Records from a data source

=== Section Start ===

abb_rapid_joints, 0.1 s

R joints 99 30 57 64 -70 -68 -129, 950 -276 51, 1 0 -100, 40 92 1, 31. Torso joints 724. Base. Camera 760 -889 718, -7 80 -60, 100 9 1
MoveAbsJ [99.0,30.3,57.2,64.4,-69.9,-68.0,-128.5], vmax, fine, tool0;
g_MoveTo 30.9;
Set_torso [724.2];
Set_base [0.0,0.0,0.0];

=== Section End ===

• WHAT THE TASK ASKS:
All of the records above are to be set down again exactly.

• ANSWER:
abb_rapid_joints, 0.1 s

R joints 99 30 57 64 -70 -68 -129, 950 -276 51, 1 0 -100, 40 92 1, 31. Torso joints 724. Base. Camera 760 -889 718, -7 80 -60, 100 9 1
MoveAbsJ [99.0,30.3,57.2,64.4,-69.9,-68.0,-128.5], vmax, fine, tool0;
g_MoveTo 30.9;
Set_torso [724.2];
Set_base [0.0,0.0,0.0];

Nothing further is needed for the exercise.